Thursday, September 20, 2007

Parsing, C++ Style. Part 1

I'm going to let you in on a secret: I hate rote busywork programming. I can't stand boring, trivial code. Oh, I know it needs to be done, but if I've done it 20 times before, odds are I'm going to find a way to keep from having to do it a 21st time. That's one of the things that's nice about using C++.

One task I detest with a passion is writing a parser. We've all had to do it. Load a text file, tokenize it based on some pattern or whatever, look for the data you're interested in, check for errors in formatting, etc. It's easy and boring. And, more importantly, highly error prone.

The latter is a real sticking point. The only thing I hate more than writing a praser is having to debug one. Adding to that is the fact that debugging a parser is not like unit testing or something of that nature; it's a totally input driven process. If you forget a particular case, or didn't anticipate something, it will come back to bite you.

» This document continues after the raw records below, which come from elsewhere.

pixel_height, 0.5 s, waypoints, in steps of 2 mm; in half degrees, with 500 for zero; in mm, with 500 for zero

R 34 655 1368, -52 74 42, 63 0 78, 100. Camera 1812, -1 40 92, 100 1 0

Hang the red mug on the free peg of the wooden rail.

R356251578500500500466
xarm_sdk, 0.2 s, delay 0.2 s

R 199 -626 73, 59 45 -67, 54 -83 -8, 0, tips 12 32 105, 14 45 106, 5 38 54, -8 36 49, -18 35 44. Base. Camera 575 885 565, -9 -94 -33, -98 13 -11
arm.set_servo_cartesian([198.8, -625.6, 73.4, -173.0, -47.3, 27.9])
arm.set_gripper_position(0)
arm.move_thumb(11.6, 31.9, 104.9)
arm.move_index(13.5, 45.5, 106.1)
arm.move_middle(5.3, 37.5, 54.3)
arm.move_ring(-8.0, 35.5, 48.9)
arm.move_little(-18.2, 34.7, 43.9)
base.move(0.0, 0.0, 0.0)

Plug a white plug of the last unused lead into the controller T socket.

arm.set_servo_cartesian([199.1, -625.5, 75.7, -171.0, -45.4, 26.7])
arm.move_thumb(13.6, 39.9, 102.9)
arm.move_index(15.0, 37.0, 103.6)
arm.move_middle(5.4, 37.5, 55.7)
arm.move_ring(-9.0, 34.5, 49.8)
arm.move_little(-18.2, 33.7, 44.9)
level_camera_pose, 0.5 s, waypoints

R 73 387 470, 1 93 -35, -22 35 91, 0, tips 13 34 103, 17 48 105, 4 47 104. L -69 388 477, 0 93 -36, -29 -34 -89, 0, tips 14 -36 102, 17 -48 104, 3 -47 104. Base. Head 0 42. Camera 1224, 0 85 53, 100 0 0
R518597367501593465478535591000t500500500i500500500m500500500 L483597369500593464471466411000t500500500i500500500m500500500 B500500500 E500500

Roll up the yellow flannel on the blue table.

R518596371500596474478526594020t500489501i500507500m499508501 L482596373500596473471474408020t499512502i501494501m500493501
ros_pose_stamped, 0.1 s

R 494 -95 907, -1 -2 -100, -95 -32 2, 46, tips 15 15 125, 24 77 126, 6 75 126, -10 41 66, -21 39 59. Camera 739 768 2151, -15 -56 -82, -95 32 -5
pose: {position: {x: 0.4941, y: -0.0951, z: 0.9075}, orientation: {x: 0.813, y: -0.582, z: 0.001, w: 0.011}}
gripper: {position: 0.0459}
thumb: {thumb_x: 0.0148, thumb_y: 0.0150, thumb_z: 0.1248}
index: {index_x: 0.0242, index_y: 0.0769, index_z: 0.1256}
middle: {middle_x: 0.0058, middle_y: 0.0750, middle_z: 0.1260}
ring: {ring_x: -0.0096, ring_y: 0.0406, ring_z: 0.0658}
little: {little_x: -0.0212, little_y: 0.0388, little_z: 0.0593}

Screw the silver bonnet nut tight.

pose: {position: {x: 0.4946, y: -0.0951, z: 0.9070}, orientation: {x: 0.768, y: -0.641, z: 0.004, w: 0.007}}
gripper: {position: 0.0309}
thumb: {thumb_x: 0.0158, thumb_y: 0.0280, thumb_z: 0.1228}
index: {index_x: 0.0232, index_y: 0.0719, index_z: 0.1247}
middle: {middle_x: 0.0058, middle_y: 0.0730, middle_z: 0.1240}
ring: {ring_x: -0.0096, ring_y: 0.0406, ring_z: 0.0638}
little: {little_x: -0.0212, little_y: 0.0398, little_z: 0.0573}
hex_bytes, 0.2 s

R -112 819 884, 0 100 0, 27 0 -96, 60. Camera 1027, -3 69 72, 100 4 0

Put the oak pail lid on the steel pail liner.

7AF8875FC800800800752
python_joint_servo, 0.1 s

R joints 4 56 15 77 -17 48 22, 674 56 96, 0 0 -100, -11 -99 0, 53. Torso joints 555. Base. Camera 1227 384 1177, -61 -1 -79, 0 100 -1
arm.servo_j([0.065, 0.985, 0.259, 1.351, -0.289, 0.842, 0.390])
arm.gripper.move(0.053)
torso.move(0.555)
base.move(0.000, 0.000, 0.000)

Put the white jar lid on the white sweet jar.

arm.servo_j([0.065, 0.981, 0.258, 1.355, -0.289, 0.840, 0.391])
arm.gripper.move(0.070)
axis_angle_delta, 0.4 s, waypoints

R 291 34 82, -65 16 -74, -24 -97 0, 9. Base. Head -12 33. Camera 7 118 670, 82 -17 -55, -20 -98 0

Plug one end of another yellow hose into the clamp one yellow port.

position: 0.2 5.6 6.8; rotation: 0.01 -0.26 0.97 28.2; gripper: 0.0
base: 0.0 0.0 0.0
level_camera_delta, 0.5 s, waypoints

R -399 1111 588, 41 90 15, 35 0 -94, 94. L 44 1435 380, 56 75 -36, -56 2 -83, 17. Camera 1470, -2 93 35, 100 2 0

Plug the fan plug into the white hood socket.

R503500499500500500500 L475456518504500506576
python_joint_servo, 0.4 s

Fact is, I shouldn't have to parse code manually. I should have some API or library or something that I can apply to a text file and read it. Worst case, I should be able to define the format of the file, run the file through the parser with that format, and get a parse tree representation of the file, or an error if the file is not formatted properly. Best case, instead of a parse tree, my code simply gets called during the act of parsing the file in question.

Now, there are two utilities in particular that I personally rely upon for 95% or more of my parsing needs. The first is LibXML2. It's a C-based library (though there's an unpleasant C++ front end with an obnoxious license available, if you really need it), so it doesn't qualify as C++ Limit Science.

So, I lean on XML a lot. However, though XML is a nice language for the person writing the document, it's not particularly nice for the person reading it. Even with LibXML2, you have to do a lot of rote parsing work.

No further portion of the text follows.